Because asking how evolution would fit into a Biblical framework is definitely comparable to asking about dead girls in the place where she's from. Tiff doesn't say anything.

"How come you're asking?"

She didn't have an excuse locked and loaded. She stammers, "I— I was just wondering. I don't know. I'm sure I heard about something when I was younger and just need my memory jogged. I hear about it all the time in Lake Wonder."

"You wouldn't have heard about it here. It's not something we would talk about, if it were an issue at all."

He gives her a concerned look— and something pangs in her chest like it did all those times it did when she was a kid and he was asking her about her reasoning on some action she took that he deemed improper. "Why are you asking?"

"I, uh— I was just wondering," she lies. "It's a bit of an issue in Lake Wonder. I was—"

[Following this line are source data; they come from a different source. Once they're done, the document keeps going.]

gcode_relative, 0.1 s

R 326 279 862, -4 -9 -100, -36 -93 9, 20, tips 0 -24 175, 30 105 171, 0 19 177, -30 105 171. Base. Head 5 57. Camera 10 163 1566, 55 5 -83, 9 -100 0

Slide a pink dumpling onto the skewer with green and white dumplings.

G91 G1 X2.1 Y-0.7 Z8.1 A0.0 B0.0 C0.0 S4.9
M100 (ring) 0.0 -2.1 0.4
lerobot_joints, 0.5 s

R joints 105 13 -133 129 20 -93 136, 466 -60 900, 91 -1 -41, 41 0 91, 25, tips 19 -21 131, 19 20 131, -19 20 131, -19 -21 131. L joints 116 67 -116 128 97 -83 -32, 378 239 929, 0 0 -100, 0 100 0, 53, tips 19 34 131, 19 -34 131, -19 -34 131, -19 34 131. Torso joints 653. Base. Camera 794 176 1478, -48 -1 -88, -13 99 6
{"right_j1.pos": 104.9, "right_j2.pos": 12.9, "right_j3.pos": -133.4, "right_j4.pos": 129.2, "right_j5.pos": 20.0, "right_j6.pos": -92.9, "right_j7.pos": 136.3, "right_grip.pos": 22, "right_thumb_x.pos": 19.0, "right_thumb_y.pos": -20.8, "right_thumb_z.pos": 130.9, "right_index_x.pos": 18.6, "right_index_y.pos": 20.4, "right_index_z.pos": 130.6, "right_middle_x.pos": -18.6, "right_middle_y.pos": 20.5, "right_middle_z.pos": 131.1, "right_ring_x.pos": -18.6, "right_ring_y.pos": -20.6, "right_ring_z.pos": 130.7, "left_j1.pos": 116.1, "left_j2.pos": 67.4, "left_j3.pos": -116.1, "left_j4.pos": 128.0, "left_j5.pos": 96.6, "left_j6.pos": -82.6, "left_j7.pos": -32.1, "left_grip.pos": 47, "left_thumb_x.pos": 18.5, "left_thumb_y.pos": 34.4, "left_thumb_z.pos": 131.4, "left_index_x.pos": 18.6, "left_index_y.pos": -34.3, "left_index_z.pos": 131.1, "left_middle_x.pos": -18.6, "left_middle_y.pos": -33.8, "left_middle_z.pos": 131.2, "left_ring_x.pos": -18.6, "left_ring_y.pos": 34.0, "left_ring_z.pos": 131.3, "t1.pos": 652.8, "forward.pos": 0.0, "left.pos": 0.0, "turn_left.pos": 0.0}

She almost makes the mistake of mentioning how she was on the podcast Sweet Nothings to talk about just that, and about the drowning of Despina Worth (and not of her name twin, though Tiffany Summers certainly came up). That would be a horrible move. Her grandfather for sure wouldn't listen— speaking about demons without reverence invites their participation— but he would ask her to explain, which would be just as bad.

"I was looking into it. For school. And personal reasons. There was— My friend had a friend who drowned right before I, uh— right before I moved, and Tiffany Summers wasn't the only one to go missing or die, because there was Despina Worth, and there was the tunnel massacre, and there was— There was my friend Betty and I? I would say it's very Penelope Scott, but it's not just girls."

"What do you mean by implying your involvement?"

"I didn't imply anything. I said it outright."

"Don't get smart with me."

"I wasn't— I didn't mean—" It's better not to fight him on it. "Sorry. My friends and I got lost in the woods."

Another lie. She has to stick to the official story. She has to insist that she was the one who led Drake, Betty, and Arnold deep into the woods when the town was in the middle of a toxic waste dumping scandal. Another lie. Another lie.

"See? Worldly girls only get in your head and lead you astray." There's a tug at his pole. He lets it buck for a second before he reels it in.

"Betty's far from worldly. Eliza might be closer to what you're talking about, but she, uh... She doesn't talk to me. I yelled at her about happiness. It made things... weird."

"I don't particularly like the sound of these friends you have, Tiffany May."

She doesn't say anything.

He doesn't notice. "Some people aren't ready to hear the truth."

"I don't think that was it. I think she was just angry." And what about Tiff? Isn't she? It isn't as blinding as it was in November, but it's always there. She is exactly the kind of girl her grandfather is warning her to be wary of. "Betty's swell," she stammers, like swell is a word people use in the year of our Lord 2022. "I miss her."